SNMP Usage

Field

Description

time-stamp

The time between the last initialization of the network entity that issued the trap

 

and the generation of the trap.

 

 

variable_bindings

Additional implementation-specific information relating to the trap.

 

 

SNMP Usage

SNMP requests act on a variable-per-variable basis. However, in most cases, you will want to modify multiple variable first, then after all the changes are done, submit the whole configuration and apply all of the changes at the same time. To accomplish this, the following provisions were made:

SNMP Get requests are served from the actual configuration the device is using

SNMP Set requests are cached by the SNMP agent and retained until the configuration is committed

An additional MIB variable is included in the System Configuration group to let the user control the edition operation. The variable name is configEditionControl and its possible values are:

-noAction

-editing

-applyCfgChanges

-discardCfgChanges

Changing a Configuration

To begin a configuration change, you can modify a variable in the System Configuration group. The SNMP agent automatically changes the configEditionControl value to “editing”. A timer starts to give you a period of time to use the SNMP interface for configuration changes. This expires after 30 minutes of no activity. A detailed explanation of this timeout feature is described below.

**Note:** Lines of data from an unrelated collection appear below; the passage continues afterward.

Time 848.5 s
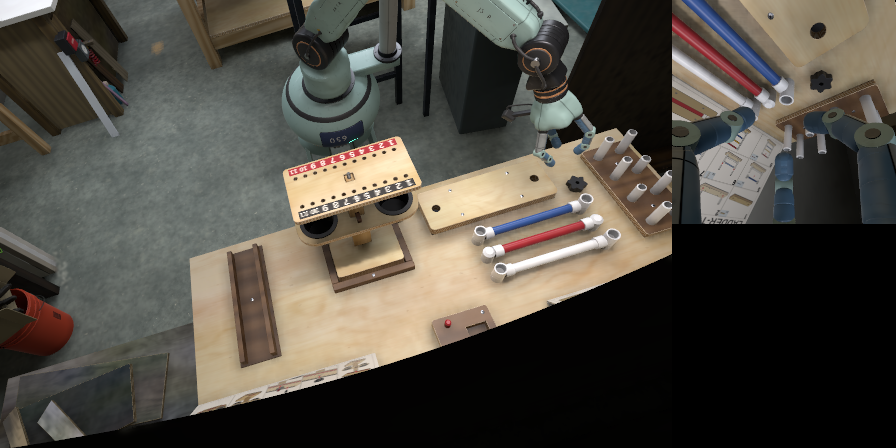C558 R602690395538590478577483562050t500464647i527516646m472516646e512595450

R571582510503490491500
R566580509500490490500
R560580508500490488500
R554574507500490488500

Another possibility is to manually set the configEditionControl value to “editing” before changing any other variable. The resulting behavior is the same.

Once an edition has started, you can modify as many variables as needed. When all of the changes have been made, set the configEditionControl value to “applyCfgChanges”. This tells the SNMP agent to validate the cached configuration and, if successful, commit it to flash.

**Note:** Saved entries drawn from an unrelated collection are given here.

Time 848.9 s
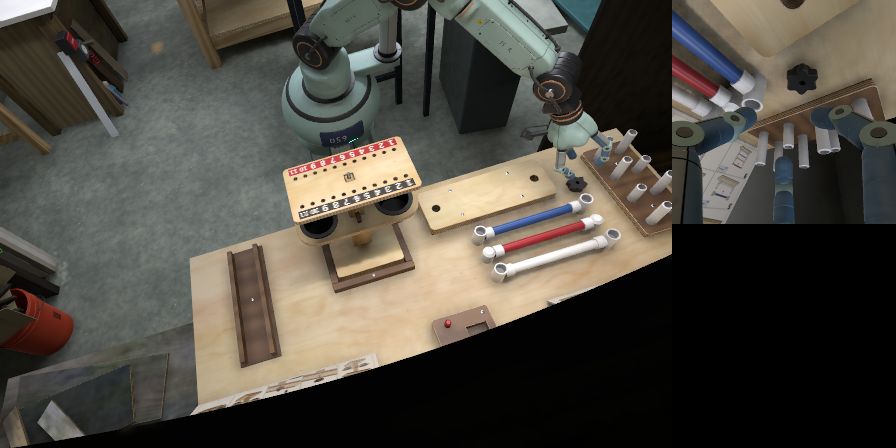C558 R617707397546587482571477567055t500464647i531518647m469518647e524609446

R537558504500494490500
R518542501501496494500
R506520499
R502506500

Before committing a configuration to flash, it is validated. If correct, it is saved and the device resets. If there is a problem with the validation, the MIB variable “lastSNMPError” contains the error code and the MIB variable “lastSNMPErrorString” contains the corresponding error message. You can obtain these values using SNMP Get requests. The SNMP agent keeps the cached configuration in memory, so you can review and fix the problem, then try to commit again.